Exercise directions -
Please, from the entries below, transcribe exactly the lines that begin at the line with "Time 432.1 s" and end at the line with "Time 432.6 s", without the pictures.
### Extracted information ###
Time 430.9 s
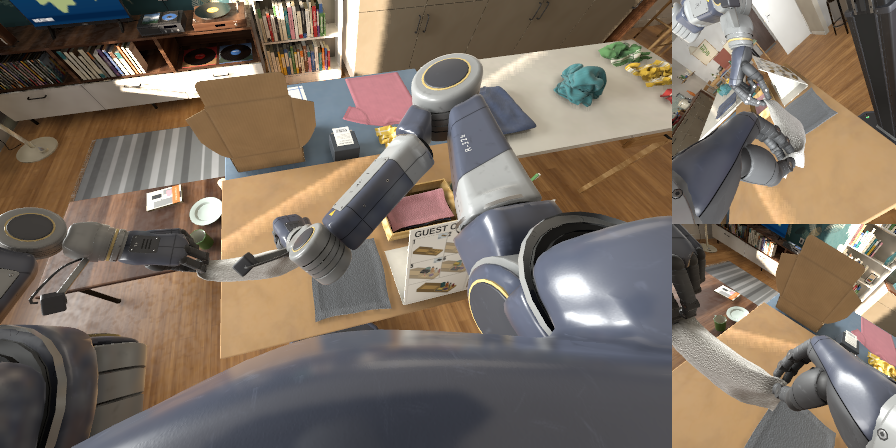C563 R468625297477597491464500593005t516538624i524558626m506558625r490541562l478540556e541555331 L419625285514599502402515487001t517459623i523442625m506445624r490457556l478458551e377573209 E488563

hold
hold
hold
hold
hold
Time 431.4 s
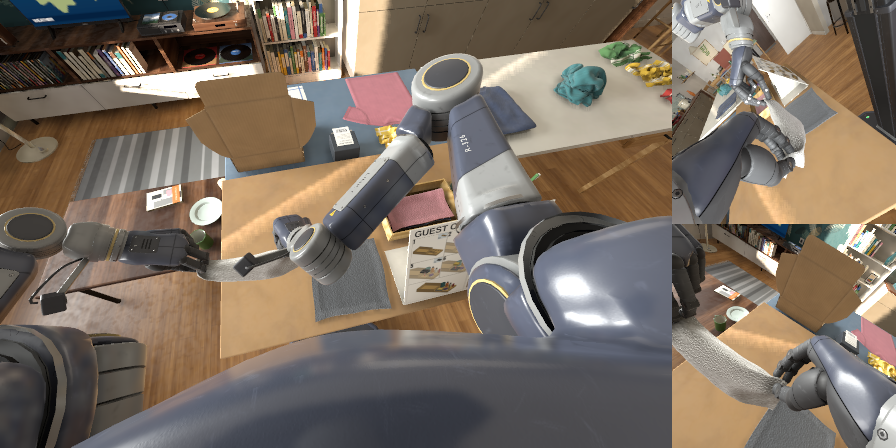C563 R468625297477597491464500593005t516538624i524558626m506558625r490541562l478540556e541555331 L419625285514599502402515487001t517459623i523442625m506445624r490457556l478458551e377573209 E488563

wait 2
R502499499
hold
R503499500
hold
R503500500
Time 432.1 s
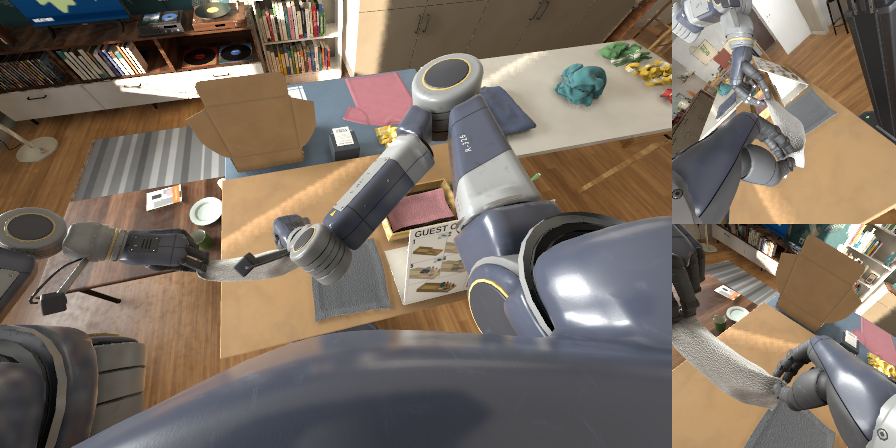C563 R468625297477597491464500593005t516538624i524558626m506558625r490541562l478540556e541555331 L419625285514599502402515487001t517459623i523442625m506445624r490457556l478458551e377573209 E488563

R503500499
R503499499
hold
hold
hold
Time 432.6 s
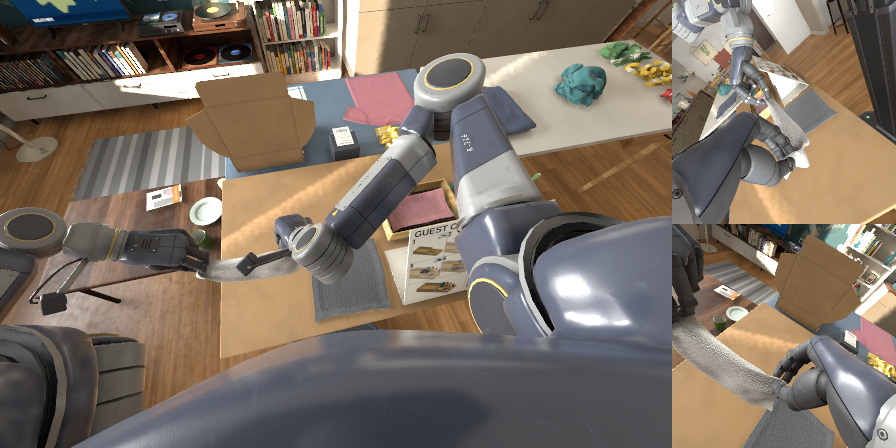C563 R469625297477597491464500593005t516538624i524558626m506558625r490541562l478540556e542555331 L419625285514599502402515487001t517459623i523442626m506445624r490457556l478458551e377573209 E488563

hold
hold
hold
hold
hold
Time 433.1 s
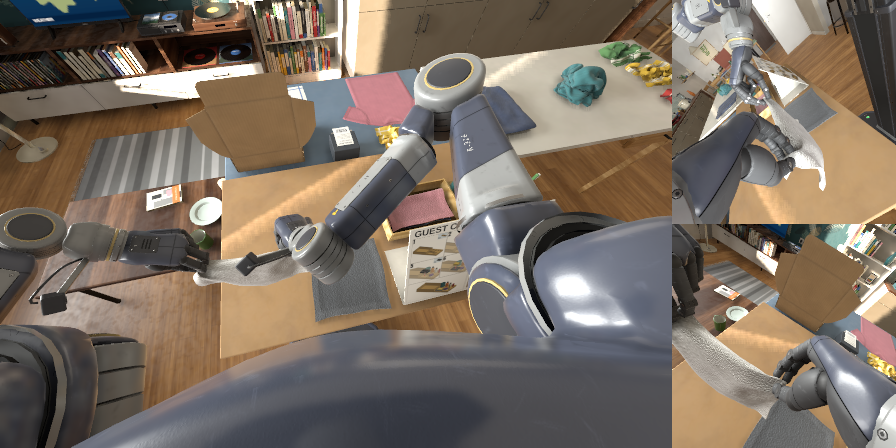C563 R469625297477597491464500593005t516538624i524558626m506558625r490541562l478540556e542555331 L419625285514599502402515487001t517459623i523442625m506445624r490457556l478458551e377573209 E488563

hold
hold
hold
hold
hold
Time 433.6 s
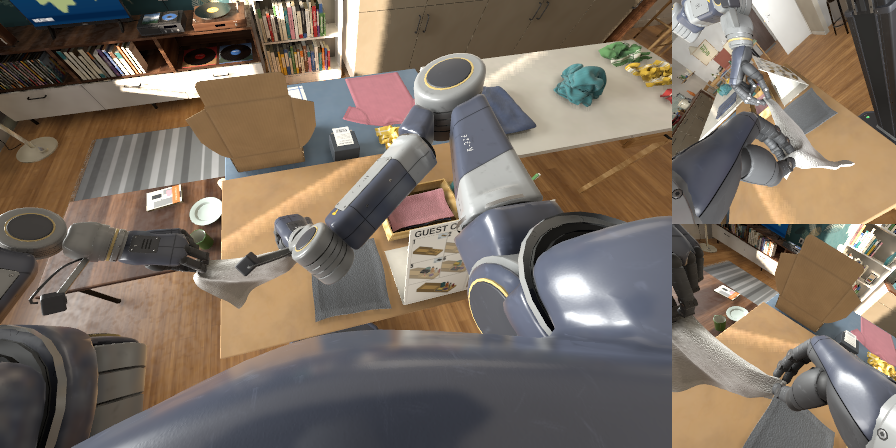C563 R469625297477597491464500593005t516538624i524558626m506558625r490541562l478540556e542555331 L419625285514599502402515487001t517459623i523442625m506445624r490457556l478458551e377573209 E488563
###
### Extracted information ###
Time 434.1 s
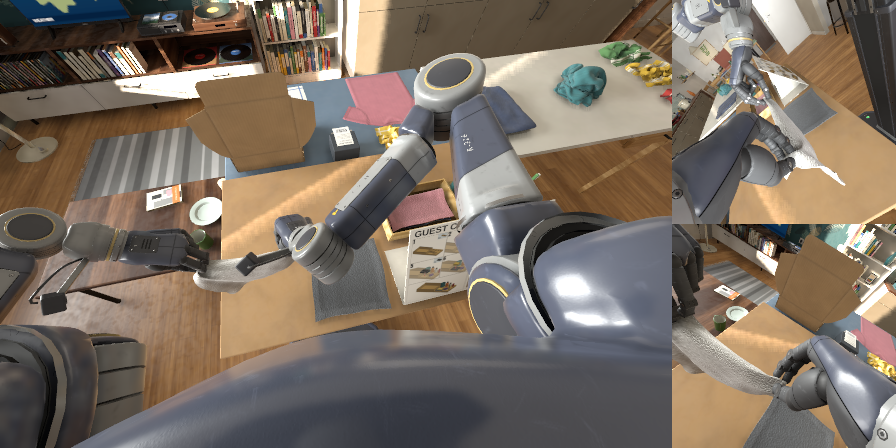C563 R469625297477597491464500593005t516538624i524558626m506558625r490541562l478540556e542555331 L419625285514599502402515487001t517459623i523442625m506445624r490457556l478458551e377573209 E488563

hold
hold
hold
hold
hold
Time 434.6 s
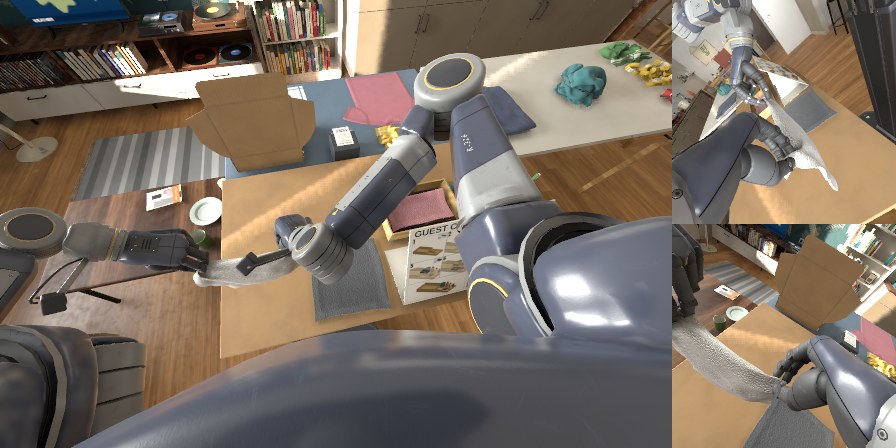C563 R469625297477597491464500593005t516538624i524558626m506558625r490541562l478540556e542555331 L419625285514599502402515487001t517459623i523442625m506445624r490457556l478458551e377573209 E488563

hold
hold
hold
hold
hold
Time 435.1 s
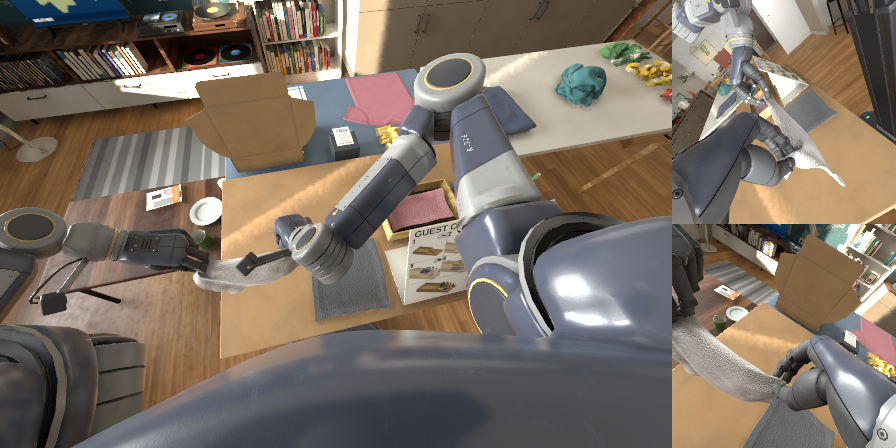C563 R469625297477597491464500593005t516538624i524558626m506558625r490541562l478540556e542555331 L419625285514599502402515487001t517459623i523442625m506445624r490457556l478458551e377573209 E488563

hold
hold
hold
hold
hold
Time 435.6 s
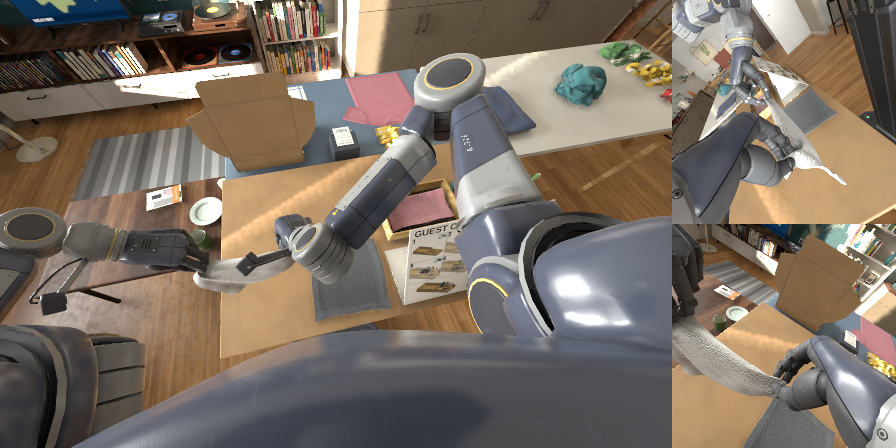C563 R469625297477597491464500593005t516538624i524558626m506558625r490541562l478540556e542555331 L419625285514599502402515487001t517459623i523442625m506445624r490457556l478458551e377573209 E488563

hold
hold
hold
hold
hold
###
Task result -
Time 432.1 s
C563 R468625297477597491464500593005t516538624i524558626m506558625r490541562l478540556e541555331 L419625285514599502402515487001t517459623i523442625m506445624r490457556l478458551e377573209 E488563

R503500499
R503499499
hold
hold
hold
Time 432.6 s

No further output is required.